- Directed by “Ellen Cabot” (David DeCoteau)
- Written by Alexander Sachs
- Starring
- Sarah Bellemo
- Tamara Landry
- Nicole Posey
- Michael Todd Davis
- Joe Estevez
- Produced by Karen L. Spencer
- Executive produced by Charles Band
It was probably inevitable, once Charles Band started enjoying success with his Full Moon titles (and make no mistake, the Full Moon titles were some of the most profitable in Paramount’s video distribution stable, out-earning most of their theatrical release titles), that he would expand in both directions — by which I mean, he started Moonbeam Entertainment to put out genre-related kidvids, and he started Torchlight Entertainment for “racier” fare. Torchlight only put out three titles before the Paramount deal went belly-up, of which this was the first. Let me tell you, it’s not exactly the kind of thing you want as your flagship title.
Our heroines are Xena (Sarah Bellemo), Luna (Tamara Landry), and Sola (Nicole Posey), three outer-space teenagers. You can tell what kind of movie this is going to be, or at least what their target audience is: Xena, the good girl, is first seen in an under-the-credits shower scene. Xena’s parents have gone on vacation for three days; considering that her parents are Don Swayze (brother to Patrick) and Jackie Stallone (mother to Sly, as well as his lesser-known brother Frank — sort of the “Don Swayze” of the Stallone family), I can only rejoice with her. Thanks to her two friends’ persuasion, Zena agrees to “borrow” her father’s T-Bird spaceship (which looks like a really hastily-constructed red plastic crate) for a spin; unfortunately, they run out of gas in space, and crash-land on planet Beta 45, which we around here know as earth.
Meanwhile, on said planet, eighteen-year-olds Dave (Michael Todd Davis) and Jerry (Ken Steadman) have arrived in California to stay the summer with Dave’s Uncle Bud (Joe Estevez — are you keeping a tally of the “famous nobody” relatives?

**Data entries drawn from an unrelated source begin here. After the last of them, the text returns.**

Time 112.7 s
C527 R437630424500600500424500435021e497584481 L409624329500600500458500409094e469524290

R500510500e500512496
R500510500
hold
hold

Good), a notorious beach bum who lives right on the beach. And who should they meet, among the two hundred tanned extras partying on the beach, but our three space girls who have walked away from their wreckage.
Okay, now here’s where we get fragmented. Not content to give us just one hackneyed teen movie plot (such as one would find in the many Porky’s and Meatballs clones throughout their ’80s heyday), we’re going to get several here, recombined like something you’d find in a mad scientist’s lab, or at least in his refrigerator. This might not come out coherently, but here goes:
Uncle Bud is about to be evicted from his soon-to-be-condemned beach pad thanks to the machinations of rich bitch Sally (Linnea Quigley), who lives further up the hill in a mansion and used to have something going with Bud. She’s also a bikini magnate, and is trying to win a bikini design contest sponsored by Sun Bun Bikinis, run by Mr. Bun himself (Burt Ward — holy lack of a career, Batman!). It turns out that the prize amount, $30,000, is exactly what Bud would need to fix up his property, so the girls decide to try to win the prize for him. (Xena designs her own clothes — did I forget to mention that?) Also, the girls need to get more fuel for the T-Bird, so they take Dave into their confidence, and he takes a sample to Dr. Veg (Joey Travolta — what’s our tally up to now?), the New-Agey food kiosk operator on the beach who just happens to have worked for NASA; apparently he can tell the composition of the fuel from a taste, and can whip up three gallons in 48 hours. And also Uncle Bud has a terrific formula for a combination suntan lotion/sunburn relief lotion that will set the industry on its ear.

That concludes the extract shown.